В последней главе, «Одержимые» (The Possessed), Батуман поясняет название своей книги - это первый перевод на английский язык заглавия романа «Бесы» (вариант Констанс Гарнетт (1916), сейчас наиболее распространен вариант Demons). В этом заглавии исследовательница стремится сохранить аллюзию к роману Достоевского без «демонической» составляющей и передать идею одержимости русской литературой, определившей ее биографию: так, она сообщает, что в момент «захваченности "Бесами" судьба привела ее в город Данте» [15. Р. 201]. Личное впечатление от дома с мемориальной доской, где Достоевский жил в 1868-1869 гг., вдохновило исследовательницу на глубокое погружение в историю создания романов «Идиот» и «Бесы», в частности, с опорой на фундаментальную биографию американского слависта Джозефа Франка. Однако наиболее важный для себя факт Батуман извлекает из работы Уильяма Дж. Летербэрроу [17. Р. 4]: ранние (созданные во Флоренции) версии «Идиота» свидетельствуют о том, что Ставрогин - «дьяволиче-ский двойник» Мышкина, вышедший из его образа.

Этот факт во многом определяет «одержимость» Элиф Батуман обоими романами, которые она подробно изучала в аспирантуре под руководством

известного филолога и антрополога Рене Жирара. Созданная им влиятельная теория миметического желания, полемика с ницшеанским понятием автономности личности, определила его интерпретацию многих европейских романов. В понимании Жирара Ставрогин не имеет собственных желаний и поэтому становится «магнетическим полюсом», объектом страстного, саморазрушительного миметического желания практически всех окружающих. Исследовательница заключает, что, подобно Степану Трофимовичу в отношении «бесов», Жирар сыграл роковую роль отца-наставника для нее и ее однокурсников - «монстров, зараженных идеей миметической болезни» [15. Р. 212]. Один из «монстров», философ из Хорватии Матеж, обнаруживает черты «Ставрогина», и вокруг него образуется кружок «одержимых» аспирантов, зависимых от его властного обаяния.

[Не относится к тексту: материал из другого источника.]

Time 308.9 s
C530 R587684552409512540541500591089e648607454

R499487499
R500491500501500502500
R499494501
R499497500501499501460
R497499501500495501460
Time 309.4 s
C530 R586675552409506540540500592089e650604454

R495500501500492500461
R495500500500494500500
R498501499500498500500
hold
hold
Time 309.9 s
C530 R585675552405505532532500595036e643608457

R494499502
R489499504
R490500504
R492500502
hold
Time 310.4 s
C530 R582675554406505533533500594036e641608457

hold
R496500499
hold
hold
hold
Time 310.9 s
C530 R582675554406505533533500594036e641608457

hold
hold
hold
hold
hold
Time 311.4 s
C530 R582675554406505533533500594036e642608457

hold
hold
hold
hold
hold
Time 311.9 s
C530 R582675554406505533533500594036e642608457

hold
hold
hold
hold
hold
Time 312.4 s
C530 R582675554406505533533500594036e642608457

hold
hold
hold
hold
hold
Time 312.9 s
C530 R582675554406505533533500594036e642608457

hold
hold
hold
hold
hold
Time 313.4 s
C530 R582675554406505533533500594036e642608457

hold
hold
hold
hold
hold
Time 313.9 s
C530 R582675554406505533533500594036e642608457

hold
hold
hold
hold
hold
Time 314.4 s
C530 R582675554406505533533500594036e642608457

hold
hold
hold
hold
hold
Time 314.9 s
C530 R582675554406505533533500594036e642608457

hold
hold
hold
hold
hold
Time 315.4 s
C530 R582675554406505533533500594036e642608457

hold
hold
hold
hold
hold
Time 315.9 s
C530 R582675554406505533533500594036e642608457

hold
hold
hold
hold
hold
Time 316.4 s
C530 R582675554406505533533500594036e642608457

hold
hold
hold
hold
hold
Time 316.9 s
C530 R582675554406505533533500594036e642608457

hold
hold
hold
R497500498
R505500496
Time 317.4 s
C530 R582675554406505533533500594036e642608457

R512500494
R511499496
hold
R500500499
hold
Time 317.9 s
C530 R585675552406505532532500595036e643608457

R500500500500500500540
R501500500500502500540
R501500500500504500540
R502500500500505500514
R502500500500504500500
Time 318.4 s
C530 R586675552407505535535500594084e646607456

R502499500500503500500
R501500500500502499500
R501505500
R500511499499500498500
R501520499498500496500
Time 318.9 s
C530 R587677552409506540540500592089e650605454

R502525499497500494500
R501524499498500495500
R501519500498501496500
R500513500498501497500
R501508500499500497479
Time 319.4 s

Постепенно рассказчица приходит к бунту и против Жирара, и против Матежа-Ставрогина. Она осознает, что «жирардинизм» обесценивает любовь: «сострадание, порождаемое любовью, описывается как недостаток человеческой природы» [Ibid. Р. 218]. По мысли Жирара, «Мышкин, подобно Ставрогину, служит магнитом для непривязанных желаний и захватывает всех героев "Идиота"», а роднит святого и демона отказ от мирских желаний, искренний в одном случае и неискренний - в другом [Ibid. Р. 223]. Одновременно с разочарованием в идеях Жирара к героине книги Батуман приходит и стремление преодолеть увлеченность Матежем, однако она вновь усиливается, когда становится известно, что хорватский философ бросил Стэнфорд и ушел в кармелитский монастырь, известный особой строгостью устава. Искренним или неискренним стал его отказ от мирских желаний, задается вопросом героиня книги, кто он: Фабрицио в Пармской обители или Жюльен Сорель в семинарии, Мышкин или Ставрогин?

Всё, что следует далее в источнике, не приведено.